Convert the signal into a standard batch shape for use with cochleagram.py functions. The first dimension is the batch dimension.

Parameters:signal (array) – The sound signal (waveform) in the time domain. Should be either a flattened array with shape (n_samples,), a row vector with shape (1, n_samples), a column vector with shape (n_samples, 1), or a 2D matrix of the form [batch, waveform].
Returns:
out_signal: If the input signal has a valid shape, returns a
2D version of the signal with the first dimension as the batch dimension.
Return type:array
Raises:ValueError – Raises an error of the input signal has invalid shape.
pycochleagram.subband.reshape_signal_canonical(signal)[source]

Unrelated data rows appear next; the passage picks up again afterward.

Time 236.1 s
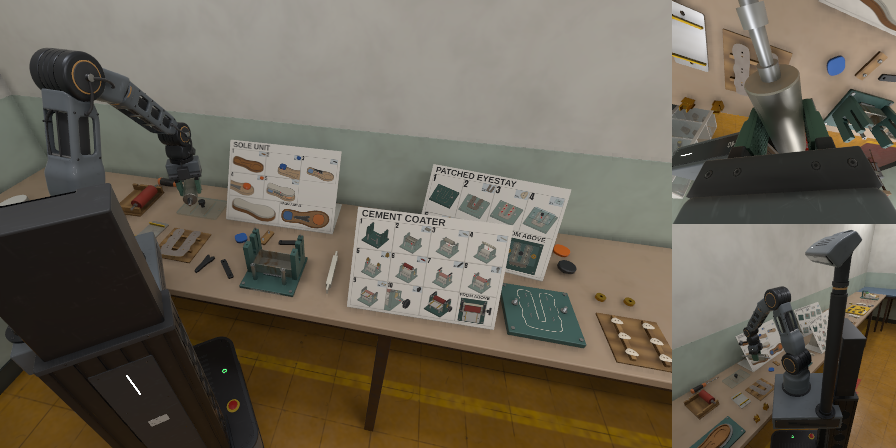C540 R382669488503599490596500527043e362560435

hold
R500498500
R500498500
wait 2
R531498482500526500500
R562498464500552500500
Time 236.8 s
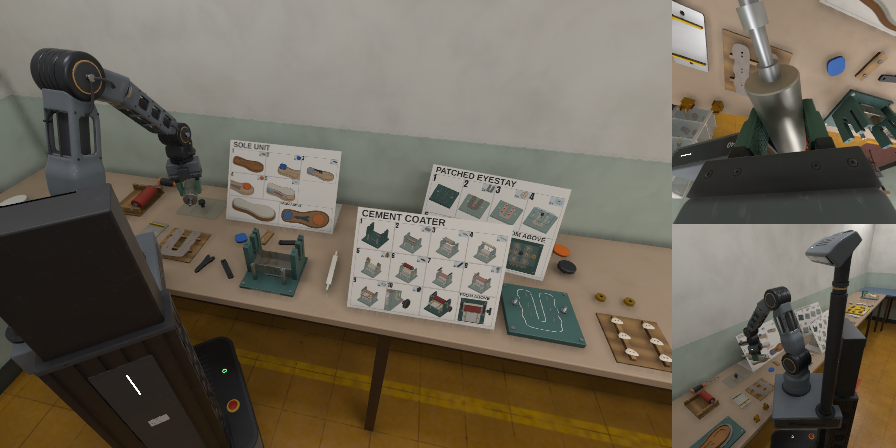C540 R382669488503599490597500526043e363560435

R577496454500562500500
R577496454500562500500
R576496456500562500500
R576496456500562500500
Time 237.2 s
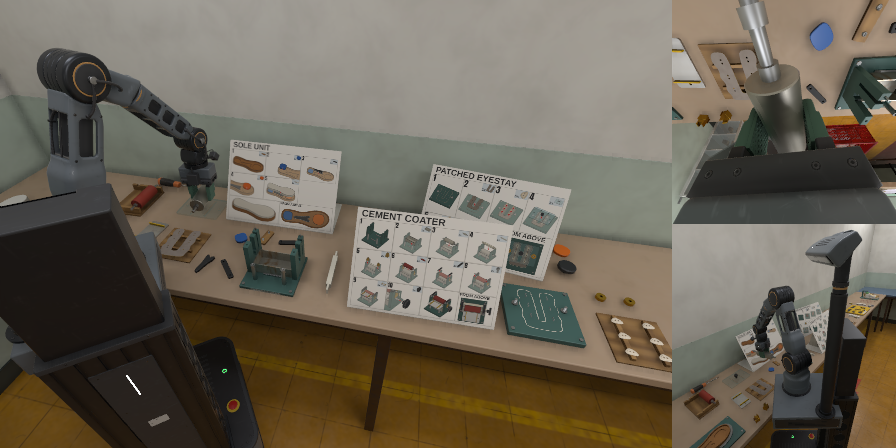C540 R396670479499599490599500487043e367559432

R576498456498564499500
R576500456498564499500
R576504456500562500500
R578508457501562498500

Convert the signal into a canonical shape for use with cochleagram.py functions.

This first verifies that the signal contains only one data channel, which can be in a row, a column, or a flat array. Then it flattens the signal array.

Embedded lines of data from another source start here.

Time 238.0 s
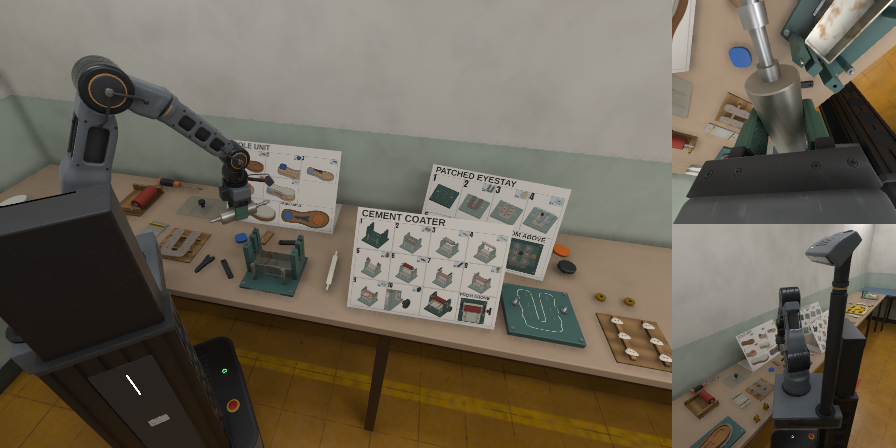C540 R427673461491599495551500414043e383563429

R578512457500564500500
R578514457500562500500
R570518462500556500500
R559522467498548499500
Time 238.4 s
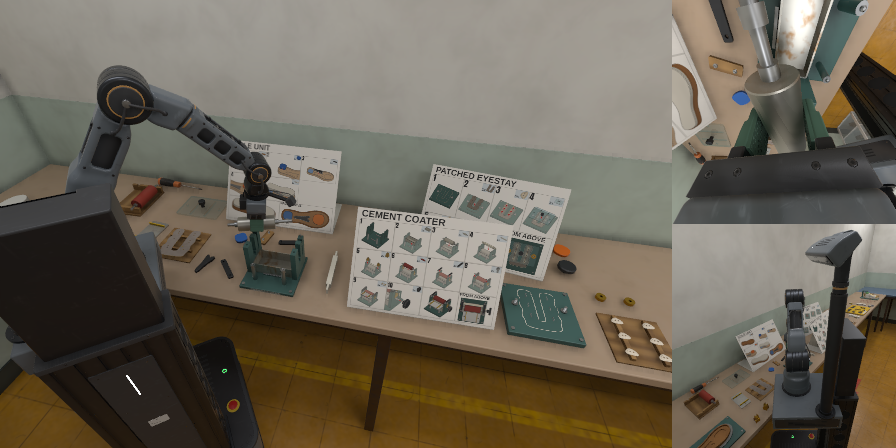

Parameters:signal (array) – The sound signal (waveform) in the time domain. Should be either a flattened array with shape (n_samples,), a row vector with shape (1, n_samples), or a column vector with shape (n_samples, 1).
Returns:
out_signal: If the input signal has a valid shape, returns a
flattened version of the signal.
Return type:array
Raises:ValueError – Raises an error of the input signal has invalid shape.

pycochleagram.utils module

pycochleagram.utils.check_if_display_exists()[source]

Check if a display is present on the machine. This can be used to conditionally import matplotlib, as importing it with an interactive backend on a machine without a display causes a core dump.

Returns:Indicates if there is a display present on the machine.
Return type:(bool)
pycochleagram.utils.cochshow(cochleagram, interact=True, cmap='magma')[source]

Helper function to facilitate displaying cochleagrams.

Parameters:
  • cochleagram (array) – Cochleagram to display with matplotlib.
  • interact (bool, optional) – Determines if interactive plot should be shown. If True (default), plot will be shown. If this is False, the figure will be created but not displayed.
  • cmap (str, optional) – A matplotlib cmap name to use for this plot.
Returns:

image: Whatever matplotlib.pyplot.plt returns.
Return type:

AxesImage
pycochleagram.utils.combine_signal_and_noise(signal, noise, snr)[source]

Combine the signal and noise at the provided snr.

Parameters:
  • signal (array-like) – Signal waveform data.
  • noise (array-like) – Noise waveform data.
  • snr (number) – SNR level in dB.
Returns:

Combined signal and noise waveform.
Return type:

signal_and_noise
pycochleagram.utils.compute_cochleagram_shape(signal_len, sr, n, sample_factor, env_sr=None)[source]

Returns the shape of the cochleagram that will be created from by using the provided parameters.

Parameters:
  • signal_len (int) – Length of signal waveform.
  • sr (int) – Waveform sampling rate.
  • n (int) – Number of filters requested in the filter bank.
  • sample_factor (int) – Degree of overcompleteness of the filter bank.
  • env_sr (int, optional) – Envelope sampling rate, if None (default), will equal the waveform sampling rate sr.
Returns:

Shape of the array containing the cochleagram.
Return type:

tuple
pycochleagram.utils.fft(a, n=None, axis=-1, norm=None, mode='auto', params=None)[source]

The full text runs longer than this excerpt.